Calculating More Property Distributions of Chemical Fragment Spaces
Justin Lübbers1, Uta Lessel2, Louis Bellmann1 and Matthias Rarey1
1Universität Hamburg, ZBH – Center for Bioinformatics
2Boehringer Ingelheim Pharma GmbH & Co. KG
Recently developed make-on-demand compound catalogs increased the size of searchable compound collections with a high likelihood of synthetic availability by orders of magnitude. These catalogs are described in a combinatorial fashion, and in many cases, they are too large to be enumerated. Many cheminformatics tasks require new algorithms dealing with these descriptions without the need for enumeration. Here, we address the problem of calculating property distributions in the form of histograms for the entire catalog.
For this purpose, Bellmann et al. developed SpaceProp, an algorithm for calculating physicochemical property distributions of chemical fragment spaces efficiently [1]. SpaceProp enables the description and comparison of nonenumerable chemical fragment spaces regarding the distribution of heavy atom counts, molecular weight, hydrogen acceptors/donors, and the octanol-water partition coefficient. Bellmann et al. applied the algorithm to the three commercial make-on-demand spaces REAL Space (Enamine), GalaXi (WuXi), and CHEMriya (Otava) and the open source based KnowledgeSpace [2].

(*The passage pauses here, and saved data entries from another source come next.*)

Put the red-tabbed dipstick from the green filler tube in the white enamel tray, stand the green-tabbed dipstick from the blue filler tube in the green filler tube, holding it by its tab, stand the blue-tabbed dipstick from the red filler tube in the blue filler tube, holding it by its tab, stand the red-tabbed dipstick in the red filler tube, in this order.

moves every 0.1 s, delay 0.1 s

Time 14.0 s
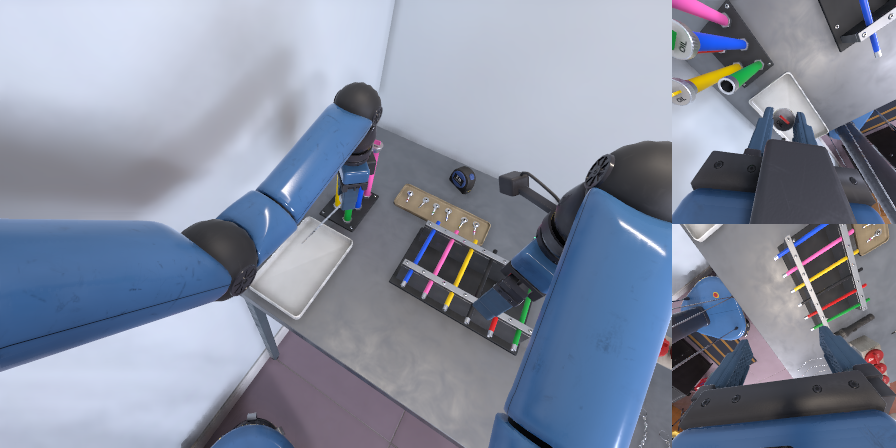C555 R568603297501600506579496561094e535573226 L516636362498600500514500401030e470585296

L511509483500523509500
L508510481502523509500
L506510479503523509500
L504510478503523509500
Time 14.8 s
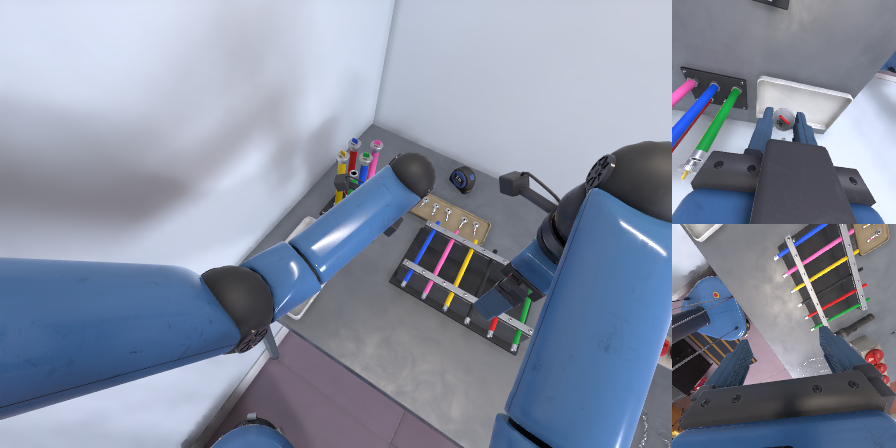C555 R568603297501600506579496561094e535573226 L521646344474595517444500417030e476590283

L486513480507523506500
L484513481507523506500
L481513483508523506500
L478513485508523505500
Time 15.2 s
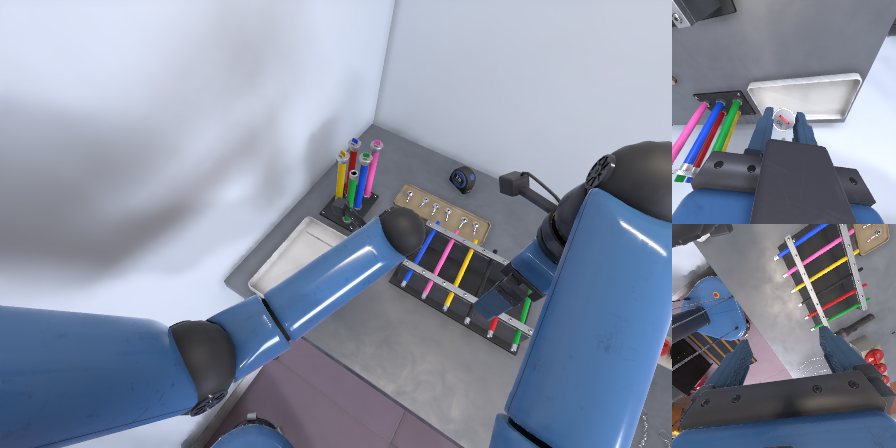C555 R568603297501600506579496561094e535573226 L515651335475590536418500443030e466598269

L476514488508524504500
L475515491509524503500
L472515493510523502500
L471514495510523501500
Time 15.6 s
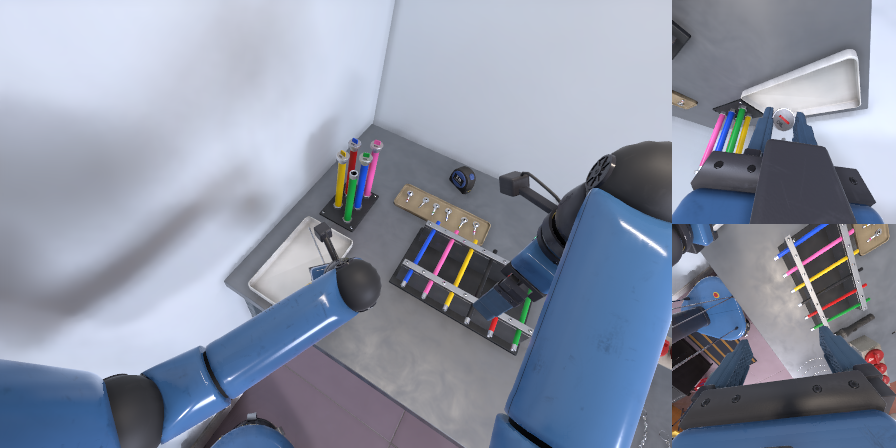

In this work, we present recent extensions of the SpaceProp algorithm. All molecular properties considered so far are atom-based. We show that the algorithm can be extended by arbitrary molecular properties that fulfill clearly defined criteria. As a first example, we show the calculation of molecular polar surface area distributions based on the widely used TPSA algorithm [3]. Furthermore, we demonstrate the calculation of bond-based property distributions at the example of the number of rotatable bonds to estimate the products’ flexibility. Finally, we introduce a topological property based on molecular substructures. For a set of query structures given by a user, SpaceProp computes a substructure distribution counting for all products how many of the query structures they contain.
The extended SpaceProp algorithm allows further insights into the composition of non-enumerable chemical fragment spaces. The substructure distributions enable the analysis of fragment spaces with regard to project-specific target scaffolds. We use the extended SpaceProp algorithm to analyze and compare the above-mentioned REAL Space (Enamine), GalaXi (WuXi), CHEMriya (Otava), and KnowledgeSpace as well as the eXplore (eMolecules) and the FreedomSpace (ChemSpace) [2]. Elucidating the contents of these otherwise opaque chemical libraries is an essential step toward a guided exploration of the chemical space and the construction of optimized combinatorial libraries.
References
[1] Bellmann, L.; Klein, R.; Rarey, M. Calculating and Optimizing Physicochemical Property Distributions of Large Combinatorial Fragment Spaces. Journal of Chemical Information and Modeling. 2022, 62(11), 2800-2810.
[2] BioSolveIT GmBH. Chemical Spaces. https://www.biosolveit.de/infiniSee/#chemical_spaces. (accessed 30.01.2023).
[3] Ertl, P.; Rohde, B.; Selzer, P. Fast Calculation of Molecular Polar Surface Area as a Sum of Fragment-Based Contributions and Its Application to the Prediction of Drug Transport Properties. Journal of Medicinal Chemistry. 2000, 43 (20), 3714-3717.